The conditions for the validity of the confidence interval are:
Sampled observations must be independent, both within groups and between groups.
Each sample size is large: \(n_1\geq 30\) and \(n_2\geq 30\)
The distribution of each sample’s observations is not strongly skewed.
Each observation within a sample is independent of the next, i.e., each respondent who voted for Romney is independent of all other respondents who voted for Romney. Also, respondents who voted for Romney are independent of those who voted for Obama.
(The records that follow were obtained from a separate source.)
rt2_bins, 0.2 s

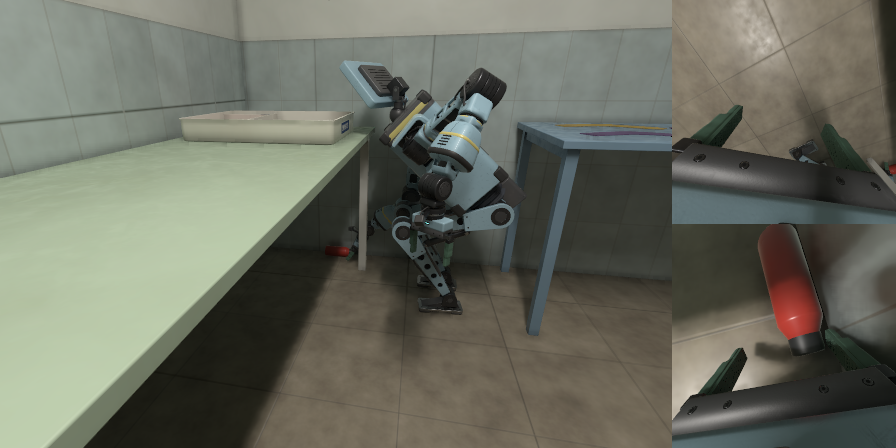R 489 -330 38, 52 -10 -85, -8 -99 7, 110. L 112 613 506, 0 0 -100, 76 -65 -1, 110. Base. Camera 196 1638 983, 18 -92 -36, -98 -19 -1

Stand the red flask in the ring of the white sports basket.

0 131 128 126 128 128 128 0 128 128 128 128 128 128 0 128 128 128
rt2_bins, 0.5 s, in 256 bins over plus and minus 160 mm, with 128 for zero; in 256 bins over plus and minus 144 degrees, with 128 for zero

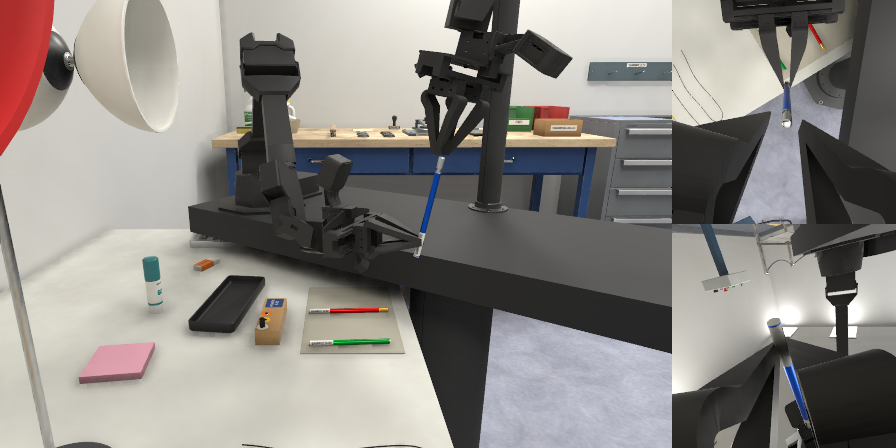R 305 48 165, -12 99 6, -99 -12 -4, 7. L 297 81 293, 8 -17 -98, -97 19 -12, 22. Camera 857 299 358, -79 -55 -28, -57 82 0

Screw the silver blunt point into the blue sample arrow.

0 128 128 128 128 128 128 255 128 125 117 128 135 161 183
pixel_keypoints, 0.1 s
The data is not paired. That takes care of the first condition.
As we saw in the table on section \(3.0\), there were \(571\) Romney voters and \(1054\) Obama voters, so each sample size is much larger than \(30\).
Finally, we can take a look at the sample distributions
par(mfrow = c(1,2))
hist(Romney_self_rank, main = "Self-ranking in society\n of Romney voters", xlab = "Self-ranking in society", ylab = "Fraction of respondents", freq = FALSE)
hist(Obama_self_rank, main = "Self-ranking in society\n of Obama voters", xlab = "Self-ranking in society", ylab = "Fraction of respondents", freq = FALSE)
Although both distributions are a little right-skewed, it’s not too bad.
4.3 Critical value \(z^*\)
The \(z^*\) corresponding to a \(95\%\) confidence interval in the standard normal distribution can be computed using R:
z_star_95 <- qnorm(p = 0.025, mean = 0, sd = 1, lower.tail = FALSE)
cat("z-value corresponding to 95% confidence interval:", z_star_95)
z-value corresponding to 95% confidence interval: 1.959964
4.4 Standard error
Computing the standard error of the sample using the results from section \(3.0\).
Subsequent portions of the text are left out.